Muhtemeldir ki mikrofondan ya da bir kayıttan kendi sesinizi dinlediğiniz zaman "Benim sesim böyle mi duyuluyor?" diye tepki göstermişsinizdir. Ve büyük ihtimalle de kendi ses kaydınızı dinlediğiniz zaman hoşunuza gitmemiştir. Size bir iyi bir kötü haberimiz var. Kötü haber, kayıtlarda dinlediğiniz ses ne yazık ki gerçek sesiniz. Sizin dışınızda herkes sesinizi böyle algılıyor. İyi haber ise diğer insanlar sizin gibi sesinizi garipseyip, olumsuz algılamıyor. Peki, neden kendi sesimizden nefret ediyoruz? Bu soruya cevap bulmak için önce sesleri nasıl algıladığımızı anlamamız lazım.
Ses, gaz, sıvı ya da katı cisimler üstünde yayılan titreşimlerdir. Biz normalde havada yayılan titreşimleri kulağımızın algılaması sayesinde sesleri duyarız. Bu titreşimler önce orta kulaktaki üç kemiğe ve daha sonra da bu titreşimleri sinir sinyallerine dönüştüren salyangoz şeklindeki bir organ olan kokleaya gönderilir.

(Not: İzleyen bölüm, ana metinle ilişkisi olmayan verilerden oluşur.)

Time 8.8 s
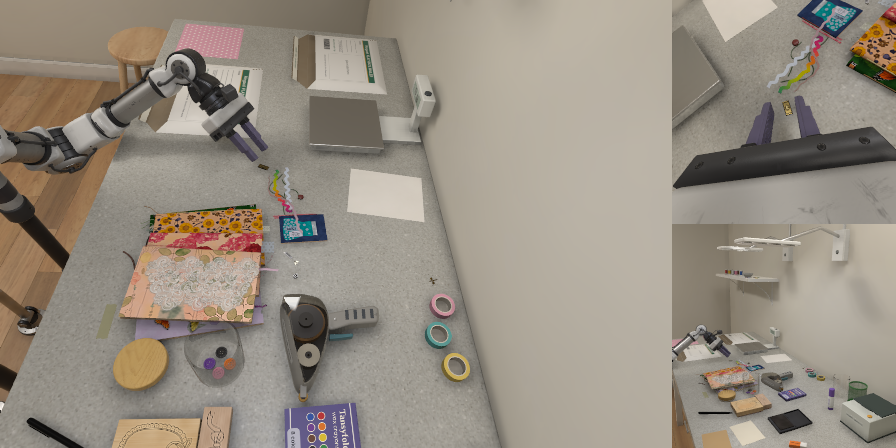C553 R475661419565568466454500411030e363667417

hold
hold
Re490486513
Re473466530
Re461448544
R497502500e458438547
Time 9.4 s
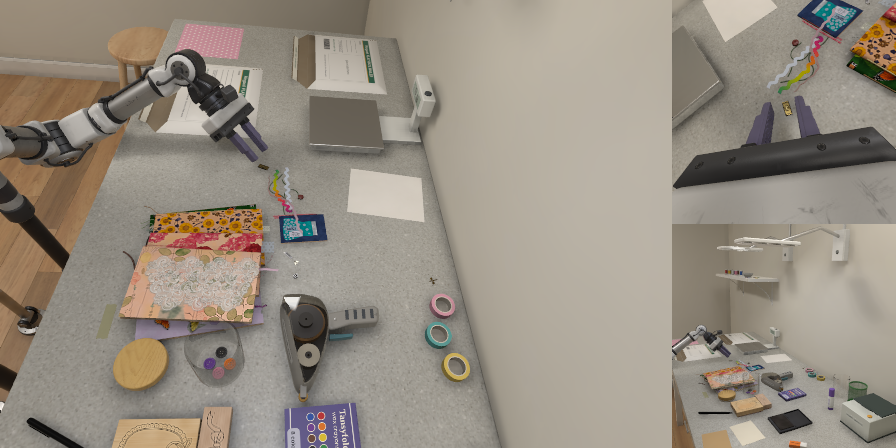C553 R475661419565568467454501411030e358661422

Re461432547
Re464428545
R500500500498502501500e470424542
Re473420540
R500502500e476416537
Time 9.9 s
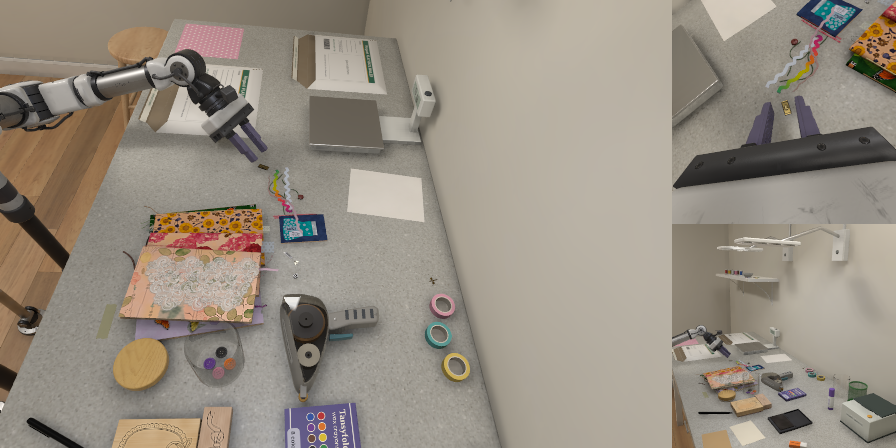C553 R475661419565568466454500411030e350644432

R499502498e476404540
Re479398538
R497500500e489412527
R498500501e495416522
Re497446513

SES KAYITLARI DOĞRU SÖYLÜYOR
Koklea, ses enerjisini, elektrik enerjisine dönüştürerek sesle ilgili bilgiyi beynimize iletir. Duyduğumuz bütün dış sesler, havada yayılan ses dalgaları aracılığıyla önce kulak kanallarımıza, sonra iç kulağımıza ve oradan da kokleamıza ulaşır. Ses kaydımızı dinlediğimiz zaman duyduğumuz ses işte böyle hava yolu ile kulağımıza ulaşan titreşimlerdir. Biz konuştuğumuz zaman bütün insanların duyduğu ses de böyledir. Ancak konuştuğumuz zaman duyduğumuz ses için durum biraz daha farklıdır.

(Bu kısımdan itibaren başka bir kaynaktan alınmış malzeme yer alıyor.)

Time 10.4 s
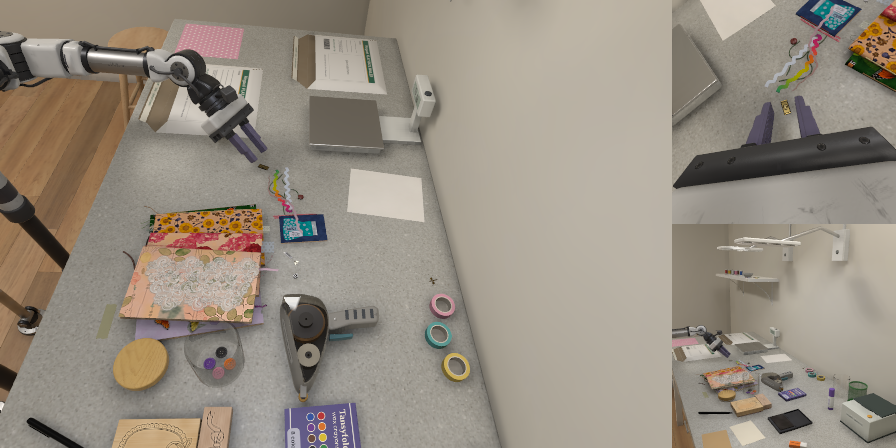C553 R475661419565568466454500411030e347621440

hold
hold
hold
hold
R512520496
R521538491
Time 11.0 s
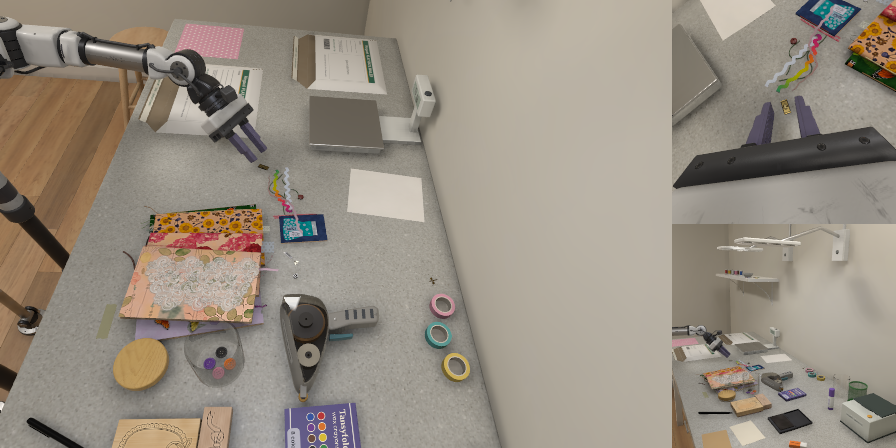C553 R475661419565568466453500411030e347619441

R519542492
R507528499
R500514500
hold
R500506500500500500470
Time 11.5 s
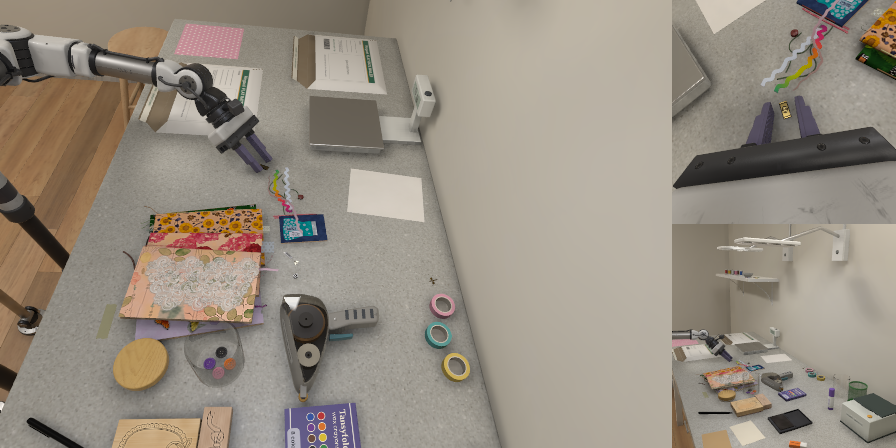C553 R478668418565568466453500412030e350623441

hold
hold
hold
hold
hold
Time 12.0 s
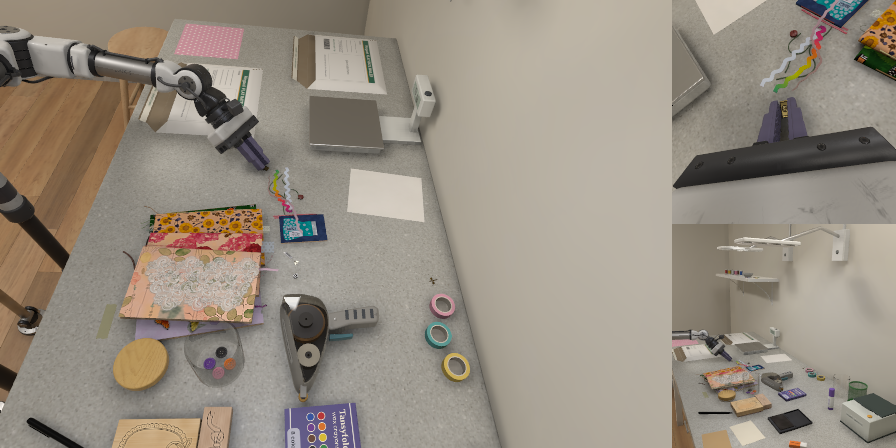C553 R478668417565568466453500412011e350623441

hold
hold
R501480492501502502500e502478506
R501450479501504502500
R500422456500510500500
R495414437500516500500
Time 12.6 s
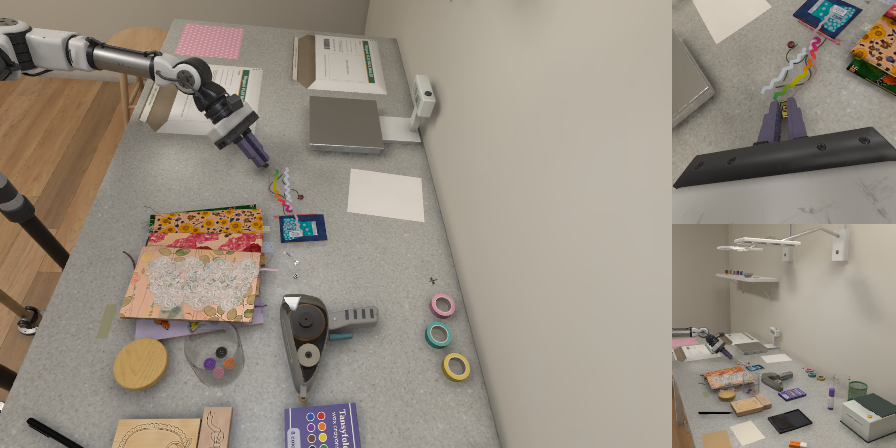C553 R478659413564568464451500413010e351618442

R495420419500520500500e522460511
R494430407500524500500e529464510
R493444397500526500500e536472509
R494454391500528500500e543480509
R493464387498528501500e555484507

Konuştuğumuzda duyduğumuz kendi sesimiz, birçok dış sesle aynı şekilde algılanır. Fakat konuşma sırasında kendi sesimizi duyarken, aynı zamanda çene kemiğimizin ve kafatasımızın içinden geçen titreşimleri de alıyoruz. Yani ses tellerinden gelen ses, iki farklı ortamdan kulağımıza ulaşır. Çene kemiğimiz ve kafatasından ulaşan ses daha zengin ve düşük perdelidir. Bu yüzden kendi sesimiz bize dışarıdan duyduğumuz kayda göre daha zengin ve düşük perdeli gibi gelir.
BEĞENMEMEK PSİKOLOJİK
Peki, neden daha yüksek perdeli olan kendi sesimizden nefret ediyoruz? Bu sorunun cevabı alışkanlıklar. Her gün defalarca duyduğumuz kendi sesimizi bildiğimizi zannediyoruz. Kendi sesimizi bildiğimizden farklı bir şekilde duyduğumuzda bu bizi rahatsız eder.
Aslında bu sadece sesimize özgü bir şey değildir. Kendi görüntüsünü bildiğini zanneden biri 6 ay boyunca aynaya bakmayıp, süreç sonucunda baktığında gördüğü görüntüyü tuhaf bulacaktır. Ya da vücudunda ben ya da benzeri izlerden dolayı asimetri olanlar kendi fotoğraflarına baktıkları zaman gördükleri şeyleri tuhaf bulurlar. Çünkü aynada gördükleri görüntülerine alışan bu kişiler, aynada gördükleri görüntüyü kendi görüntüleri sanmaktadırlar. Oysa bu doğru değildir, ayna sağ tarafla sol tarafımızın yerini değiştirir. Gerçek görüntümüz çekilen fotoğraflardaki görüntümüzdür.
Bu görüntü de bize tuhaf gelir. Nitekim TV programı yapanlar, radyocular kendi ses kayıtlarını sık sık dinledikleri için bir süre sonra gerçek seslerine alışırlar. Bunun sonucunda artık kendi seslerinden rahatsız olmamaya başlarlar. Çevremizdeki insanlar da benzer şekilde devamlı olarak sesimizi aynı şekilde duydukları için onu tuhaf bulmazlar. Dolayısıyla sesimizi beğenmemiz psikolojiktir ve sadece bize özgüdür. Kendi sesimizden rahatsız olmamız için hiçbir gerekçe yoktur.